The hour-long documentary film revealed the personal life of the former governor, showing him participating in a certain level of corruption during and after his tenure in office as governor of Lagos State. It revealed properties and companies owned by the Senator across Lagos State, describing him as "Nigeria's biggest landlord". The film also revealed that he was charged for drug trafficking in 1993 by the United States government.

The film's release was described by critics as an attempt to tarnish Tinubu's image as a leader of a ruling party, the All Progressives Congress.
Abimbola Adelakun, a Nigerian writer and columnist of The Punch, strongly criticized the film's release in her publications on March 5, 2015, describing the airing of the film as "libelous and defamatory", accusing the People's Democratic Party of being an accomplice. In the same vein, the Nigerian lawmaker Michael Opeyemi Bamidele wrote an article entitled "My hatred for Asiwaju Bola Tinubu", in which he criticized the documentary film and the opposition party's role in its release.

==Lawsuit==
On March 6, 2015, Bola Tinubu instituted a N150 billion suit against AIT on alleged defamation of character.

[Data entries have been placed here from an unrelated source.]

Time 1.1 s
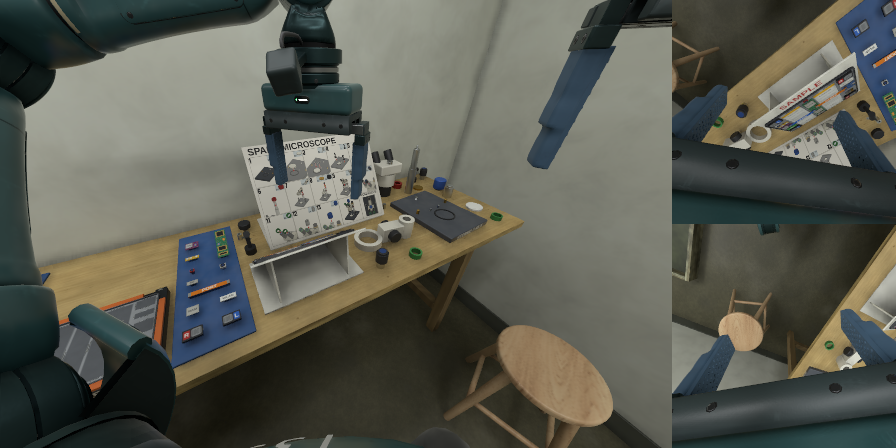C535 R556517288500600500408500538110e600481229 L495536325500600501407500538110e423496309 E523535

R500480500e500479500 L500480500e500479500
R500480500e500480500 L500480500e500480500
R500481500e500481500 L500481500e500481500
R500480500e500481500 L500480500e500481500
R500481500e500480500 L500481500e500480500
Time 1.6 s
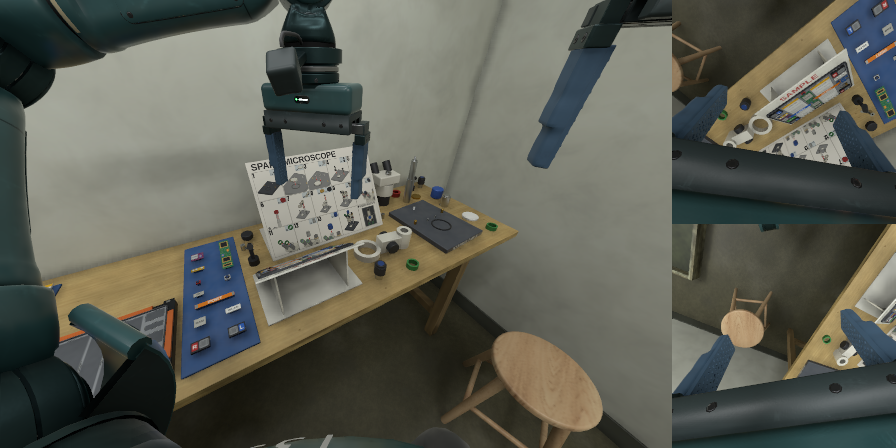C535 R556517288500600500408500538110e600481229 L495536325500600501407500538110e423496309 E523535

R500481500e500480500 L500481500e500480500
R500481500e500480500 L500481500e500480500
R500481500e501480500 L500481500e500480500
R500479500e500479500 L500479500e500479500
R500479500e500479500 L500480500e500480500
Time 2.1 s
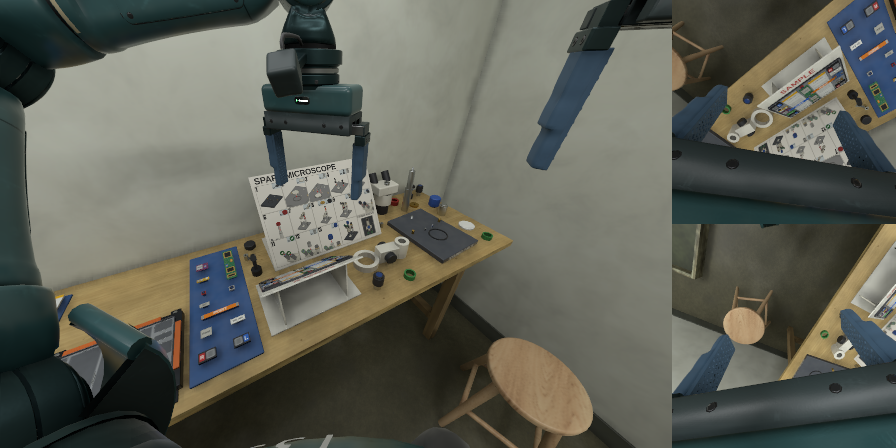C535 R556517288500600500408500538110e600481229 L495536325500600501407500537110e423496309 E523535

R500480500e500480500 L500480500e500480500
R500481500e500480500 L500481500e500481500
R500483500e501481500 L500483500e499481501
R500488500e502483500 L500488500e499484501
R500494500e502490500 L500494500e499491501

Bola Tinubu claimed that the documentary film was politically sponsored in order to tarnish his reputation.
Justice Akinkugbe of the High Court of Lagos State presided over the case.
On April 1, 2015, the court restrained the AIT from further airing of the controversial documentary pending the outcome of the suit.

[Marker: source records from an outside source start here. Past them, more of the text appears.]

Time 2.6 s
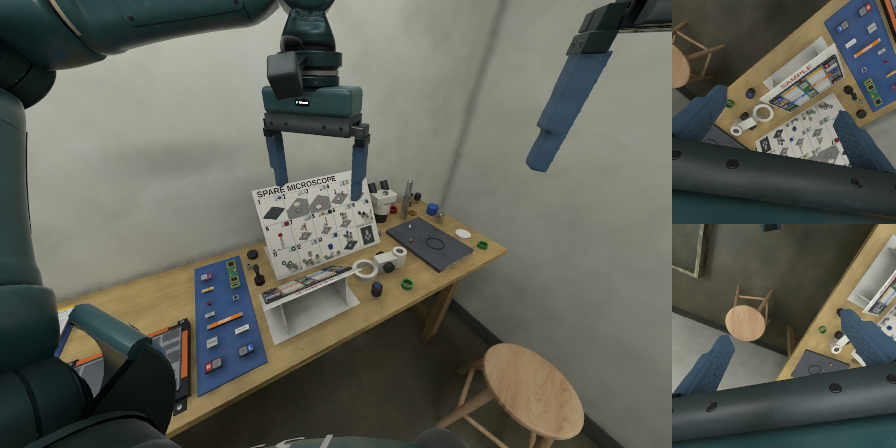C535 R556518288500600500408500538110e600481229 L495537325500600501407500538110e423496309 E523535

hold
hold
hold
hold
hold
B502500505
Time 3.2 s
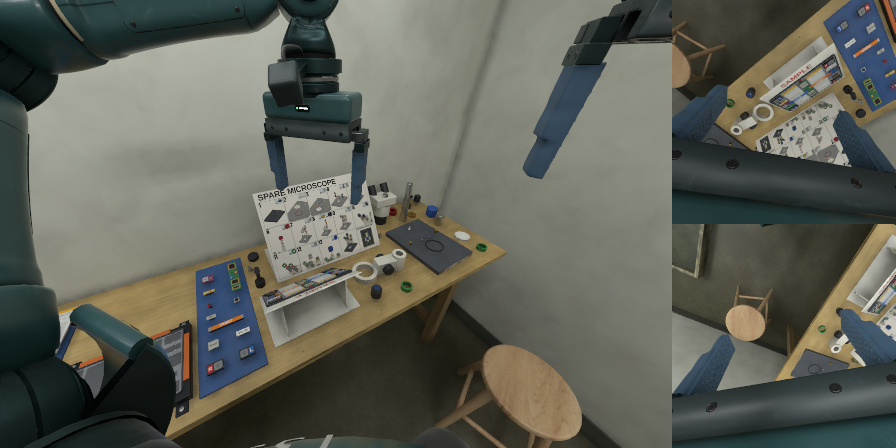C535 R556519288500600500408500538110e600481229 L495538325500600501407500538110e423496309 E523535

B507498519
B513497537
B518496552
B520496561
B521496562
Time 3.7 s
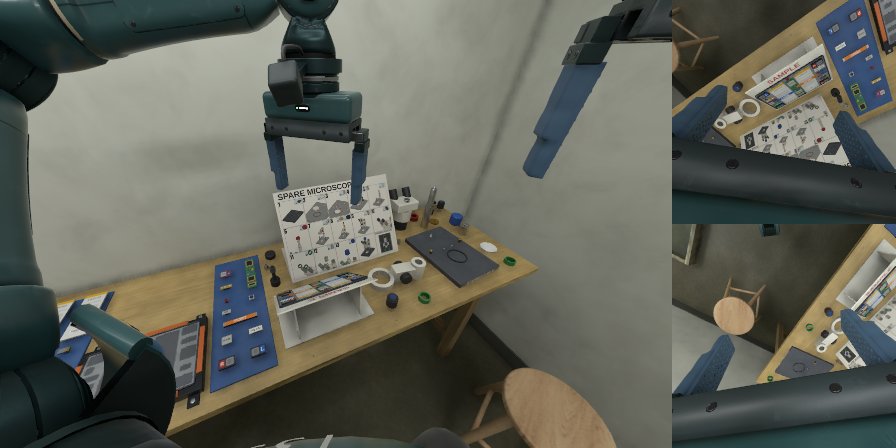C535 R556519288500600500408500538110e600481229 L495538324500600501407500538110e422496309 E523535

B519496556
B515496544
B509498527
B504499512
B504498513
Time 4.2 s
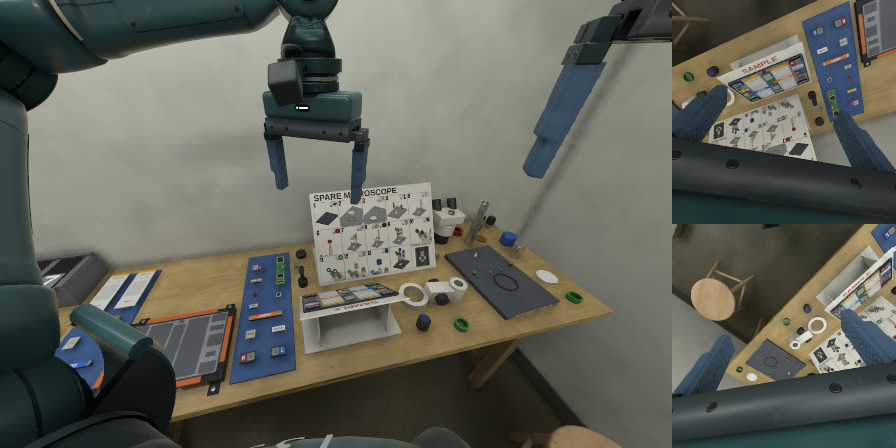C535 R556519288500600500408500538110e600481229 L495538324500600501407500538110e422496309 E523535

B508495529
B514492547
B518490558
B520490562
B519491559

AIT, in a counter claim made through its chairman, Raymond Dokpesi, speaking under oath, refuted the claim by the Senator, saying that the film was not designed to attack his personality or aired out of malice.
He emphasized that the broadcasting station was empowered and entrusted by Section 22 of the Constitution of Nigeria to hold those in government accountable and responsible to Nigerians.
He further stressed that the content of the film were facts which had been in the public domain for over twenty years and were independently published prior to the airing of the documentary, and had remained unchallenged.

The parties in the suit subsequently entered terms of settlement and amicably resolved the suit without proceeding to trial.